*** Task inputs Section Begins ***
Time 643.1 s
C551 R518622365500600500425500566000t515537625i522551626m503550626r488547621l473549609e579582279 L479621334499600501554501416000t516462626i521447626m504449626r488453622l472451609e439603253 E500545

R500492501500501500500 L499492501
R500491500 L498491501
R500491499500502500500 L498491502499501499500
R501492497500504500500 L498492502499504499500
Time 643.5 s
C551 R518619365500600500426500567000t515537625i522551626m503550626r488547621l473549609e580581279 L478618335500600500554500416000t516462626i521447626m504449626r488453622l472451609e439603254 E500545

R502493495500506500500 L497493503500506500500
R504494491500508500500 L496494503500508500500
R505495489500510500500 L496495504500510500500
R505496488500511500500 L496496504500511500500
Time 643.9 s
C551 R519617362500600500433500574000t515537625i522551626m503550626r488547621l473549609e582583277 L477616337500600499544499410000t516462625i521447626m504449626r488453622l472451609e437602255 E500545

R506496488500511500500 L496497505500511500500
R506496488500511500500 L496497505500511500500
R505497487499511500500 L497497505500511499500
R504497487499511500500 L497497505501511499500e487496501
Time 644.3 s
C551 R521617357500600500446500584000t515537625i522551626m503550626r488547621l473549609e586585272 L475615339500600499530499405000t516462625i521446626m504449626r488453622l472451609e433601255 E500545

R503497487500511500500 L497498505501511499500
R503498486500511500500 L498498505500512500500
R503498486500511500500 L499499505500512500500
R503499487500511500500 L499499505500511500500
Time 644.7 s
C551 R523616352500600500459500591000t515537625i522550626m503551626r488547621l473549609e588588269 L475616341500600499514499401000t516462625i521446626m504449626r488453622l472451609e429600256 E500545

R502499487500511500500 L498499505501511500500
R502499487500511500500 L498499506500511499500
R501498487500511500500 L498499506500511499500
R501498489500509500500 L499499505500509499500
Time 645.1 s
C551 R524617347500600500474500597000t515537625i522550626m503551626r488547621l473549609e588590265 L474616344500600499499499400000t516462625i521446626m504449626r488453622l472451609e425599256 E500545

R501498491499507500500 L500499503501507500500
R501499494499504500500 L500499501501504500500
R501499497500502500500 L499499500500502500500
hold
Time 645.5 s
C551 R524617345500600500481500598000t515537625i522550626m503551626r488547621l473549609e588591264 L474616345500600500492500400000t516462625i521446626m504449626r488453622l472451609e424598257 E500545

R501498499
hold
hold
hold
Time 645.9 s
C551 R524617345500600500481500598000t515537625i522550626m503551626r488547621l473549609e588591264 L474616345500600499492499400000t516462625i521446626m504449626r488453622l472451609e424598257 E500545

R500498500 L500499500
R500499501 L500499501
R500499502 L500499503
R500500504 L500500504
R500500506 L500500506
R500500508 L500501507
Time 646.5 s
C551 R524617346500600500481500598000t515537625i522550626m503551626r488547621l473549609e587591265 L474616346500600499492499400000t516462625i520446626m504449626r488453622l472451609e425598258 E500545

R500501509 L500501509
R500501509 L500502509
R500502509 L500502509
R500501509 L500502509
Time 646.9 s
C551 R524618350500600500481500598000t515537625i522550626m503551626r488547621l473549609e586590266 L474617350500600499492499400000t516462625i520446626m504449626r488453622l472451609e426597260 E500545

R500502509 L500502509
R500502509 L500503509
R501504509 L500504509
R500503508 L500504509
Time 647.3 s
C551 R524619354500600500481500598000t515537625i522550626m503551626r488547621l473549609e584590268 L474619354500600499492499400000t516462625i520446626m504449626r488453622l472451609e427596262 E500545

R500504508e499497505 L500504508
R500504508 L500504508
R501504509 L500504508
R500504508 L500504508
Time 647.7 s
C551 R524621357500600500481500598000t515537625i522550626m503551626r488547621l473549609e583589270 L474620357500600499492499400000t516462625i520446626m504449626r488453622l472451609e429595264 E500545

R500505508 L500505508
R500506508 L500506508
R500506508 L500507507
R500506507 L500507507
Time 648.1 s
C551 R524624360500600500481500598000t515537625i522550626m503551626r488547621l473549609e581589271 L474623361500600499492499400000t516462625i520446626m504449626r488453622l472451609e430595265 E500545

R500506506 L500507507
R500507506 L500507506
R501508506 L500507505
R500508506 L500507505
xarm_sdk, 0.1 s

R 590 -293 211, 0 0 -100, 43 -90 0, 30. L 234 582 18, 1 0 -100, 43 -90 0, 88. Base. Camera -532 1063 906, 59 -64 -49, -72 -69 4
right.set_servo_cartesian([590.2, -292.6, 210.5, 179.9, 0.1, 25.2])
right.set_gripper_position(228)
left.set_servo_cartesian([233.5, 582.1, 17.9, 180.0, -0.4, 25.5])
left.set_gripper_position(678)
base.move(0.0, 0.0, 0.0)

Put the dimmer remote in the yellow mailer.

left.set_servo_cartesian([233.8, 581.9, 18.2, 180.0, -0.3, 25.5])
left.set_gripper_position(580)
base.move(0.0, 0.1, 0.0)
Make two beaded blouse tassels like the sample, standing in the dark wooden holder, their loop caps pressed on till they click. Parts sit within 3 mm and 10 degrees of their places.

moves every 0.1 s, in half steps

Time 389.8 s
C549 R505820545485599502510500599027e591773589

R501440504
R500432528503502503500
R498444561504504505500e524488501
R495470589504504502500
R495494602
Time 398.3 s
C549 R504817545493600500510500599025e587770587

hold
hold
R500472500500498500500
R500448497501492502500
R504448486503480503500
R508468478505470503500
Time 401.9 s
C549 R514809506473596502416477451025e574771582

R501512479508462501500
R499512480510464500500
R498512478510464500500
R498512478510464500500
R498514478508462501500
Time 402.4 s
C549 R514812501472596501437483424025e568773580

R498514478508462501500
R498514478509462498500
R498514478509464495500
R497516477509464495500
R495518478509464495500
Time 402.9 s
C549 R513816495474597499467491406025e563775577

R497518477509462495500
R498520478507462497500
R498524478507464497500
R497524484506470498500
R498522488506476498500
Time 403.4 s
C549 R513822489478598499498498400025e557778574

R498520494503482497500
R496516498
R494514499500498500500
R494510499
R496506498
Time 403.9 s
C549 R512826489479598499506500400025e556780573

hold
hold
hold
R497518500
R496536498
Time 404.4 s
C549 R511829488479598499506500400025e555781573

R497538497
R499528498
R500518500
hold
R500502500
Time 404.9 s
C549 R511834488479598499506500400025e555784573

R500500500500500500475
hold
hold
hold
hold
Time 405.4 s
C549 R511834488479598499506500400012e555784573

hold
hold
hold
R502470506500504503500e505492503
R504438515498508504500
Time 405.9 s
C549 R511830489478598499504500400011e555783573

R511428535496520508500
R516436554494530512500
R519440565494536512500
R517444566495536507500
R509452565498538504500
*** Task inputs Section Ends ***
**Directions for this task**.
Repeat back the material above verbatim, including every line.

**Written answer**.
Time 643.1 s
C551 R518622365500600500425500566000t515537625i522551626m503550626r488547621l473549609e579582279 L479621334499600501554501416000t516462626i521447626m504449626r488453622l472451609e439603253 E500545

R500492501500501500500 L499492501
R500491500 L498491501
R500491499500502500500 L498491502499501499500
R501492497500504500500 L498492502499504499500
Time 643.5 s
C551 R518619365500600500426500567000t515537625i522551626m503550626r488547621l473549609e580581279 L478618335500600500554500416000t516462626i521447626m504449626r488453622l472451609e439603254 E500545

R502493495500506500500 L497493503500506500500
R504494491500508500500 L496494503500508500500
R505495489500510500500 L496495504500510500500
R505496488500511500500 L496496504500511500500
Time 643.9 s
C551 R519617362500600500433500574000t515537625i522551626m503550626r488547621l473549609e582583277 L477616337500600499544499410000t516462625i521447626m504449626r488453622l472451609e437602255 E500545

R506496488500511500500 L496497505500511500500
R506496488500511500500 L496497505500511500500
R505497487499511500500 L497497505500511499500
R504497487499511500500 L497497505501511499500e487496501
Time 644.3 s
C551 R521617357500600500446500584000t515537625i522551626m503550626r488547621l473549609e586585272 L475615339500600499530499405000t516462625i521446626m504449626r488453622l472451609e433601255 E500545

R503497487500511500500 L497498505501511499500
R503498486500511500500 L498498505500512500500
R503498486500511500500 L499499505500512500500
R503499487500511500500 L499499505500511500500
Time 644.7 s
C551 R523616352500600500459500591000t515537625i522550626m503551626r488547621l473549609e588588269 L475616341500600499514499401000t516462625i521446626m504449626r488453622l472451609e429600256 E500545

R502499487500511500500 L498499505501511500500
R502499487500511500500 L498499506500511499500
R501498487500511500500 L498499506500511499500
R501498489500509500500 L499499505500509499500
Time 645.1 s
C551 R524617347500600500474500597000t515537625i522550626m503551626r488547621l473549609e588590265 L474616344500600499499499400000t516462625i521446626m504449626r488453622l472451609e425599256 E500545

R501498491499507500500 L500499503501507500500
R501499494499504500500 L500499501501504500500
R501499497500502500500 L499499500500502500500
hold
Time 645.5 s
C551 R524617345500600500481500598000t515537625i522550626m503551626r488547621l473549609e588591264 L474616345500600500492500400000t516462625i521446626m504449626r488453622l472451609e424598257 E500545

R501498499
hold
hold
hold
Time 645.9 s
C551 R524617345500600500481500598000t515537625i522550626m503551626r488547621l473549609e588591264 L474616345500600499492499400000t516462625i521446626m504449626r488453622l472451609e424598257 E500545

R500498500 L500499500
R500499501 L500499501
R500499502 L500499503
R500500504 L500500504
R500500506 L500500506
R500500508 L500501507
Time 646.5 s
C551 R524617346500600500481500598000t515537625i522550626m503551626r488547621l473549609e587591265 L474616346500600499492499400000t516462625i520446626m504449626r488453622l472451609e425598258 E500545

R500501509 L500501509
R500501509 L500502509
R500502509 L500502509
R500501509 L500502509
Time 646.9 s
C551 R524618350500600500481500598000t515537625i522550626m503551626r488547621l473549609e586590266 L474617350500600499492499400000t516462625i520446626m504449626r488453622l472451609e426597260 E500545

R500502509 L500502509
R500502509 L500503509
R501504509 L500504509
R500503508 L500504509
Time 647.3 s
C551 R524619354500600500481500598000t515537625i522550626m503551626r488547621l473549609e584590268 L474619354500600499492499400000t516462625i520446626m504449626r488453622l472451609e427596262 E500545

R500504508e499497505 L500504508
R500504508 L500504508
R501504509 L500504508
R500504508 L500504508
Time 647.7 s
C551 R524621357500600500481500598000t515537625i522550626m503551626r488547621l473549609e583589270 L474620357500600499492499400000t516462625i520446626m504449626r488453622l472451609e429595264 E500545

R500505508 L500505508
R500506508 L500506508
R500506508 L500507507
R500506507 L500507507
Time 648.1 s
C551 R524624360500600500481500598000t515537625i522550626m503551626r488547621l473549609e581589271 L474623361500600499492499400000t516462625i520446626m504449626r488453622l472451609e430595265 E500545

R500506506 L500507507
R500507506 L500507506
R501508506 L500507505
R500508506 L500507505
xarm_sdk, 0.1 s

R 590 -293 211, 0 0 -100, 43 -90 0, 30. L 234 582 18, 1 0 -100, 43 -90 0, 88. Base. Camera -532 1063 906, 59 -64 -49, -72 -69 4
right.set_servo_cartesian([590.2, -292.6, 210.5, 179.9, 0.1, 25.2])
right.set_gripper_position(228)
left.set_servo_cartesian([233.5, 582.1, 17.9, 180.0, -0.4, 25.5])
left.set_gripper_position(678)
base.move(0.0, 0.0, 0.0)

Put the dimmer remote in the yellow mailer.

left.set_servo_cartesian([233.8, 581.9, 18.2, 180.0, -0.3, 25.5])
left.set_gripper_position(580)
base.move(0.0, 0.1, 0.0)
Make two beaded blouse tassels like the sample, standing in the dark wooden holder, their loop caps pressed on till they click. Parts sit within 3 mm and 10 degrees of their places.

moves every 0.1 s, in half steps

Time 389.8 s
C549 R505820545485599502510500599027e591773589

R501440504
R500432528503502503500
R498444561504504505500e524488501
R495470589504504502500
R495494602
Time 398.3 s
C549 R504817545493600500510500599025e587770587

hold
hold
R500472500500498500500
R500448497501492502500
R504448486503480503500
R508468478505470503500
Time 401.9 s
C549 R514809506473596502416477451025e574771582

R501512479508462501500
R499512480510464500500
R498512478510464500500
R498512478510464500500
R498514478508462501500
Time 402.4 s
C549 R514812501472596501437483424025e568773580

R498514478508462501500
R498514478509462498500
R498514478509464495500
R497516477509464495500
R495518478509464495500
Time 402.9 s
C549 R513816495474597499467491406025e563775577

R497518477509462495500
R498520478507462497500
R498524478507464497500
R497524484506470498500
R498522488506476498500
Time 403.4 s
C549 R513822489478598499498498400025e557778574

R498520494503482497500
R496516498
R494514499500498500500
R494510499
R496506498
Time 403.9 s
C549 R512826489479598499506500400025e556780573

hold
hold
hold
R497518500
R496536498
Time 404.4 s
C549 R511829488479598499506500400025e555781573

R497538497
R499528498
R500518500
hold
R500502500
Time 404.9 s
C549 R511834488479598499506500400025e555784573

R500500500500500500475
hold
hold
hold
hold
Time 405.4 s
C549 R511834488479598499506500400012e555784573

hold
hold
hold
R502470506500504503500e505492503
R504438515498508504500
Time 405.9 s
C549 R511830489478598499504500400011e555783573

R511428535496520508500
R516436554494530512500
R519440565494536512500
R517444566495536507500
R509452565498538504500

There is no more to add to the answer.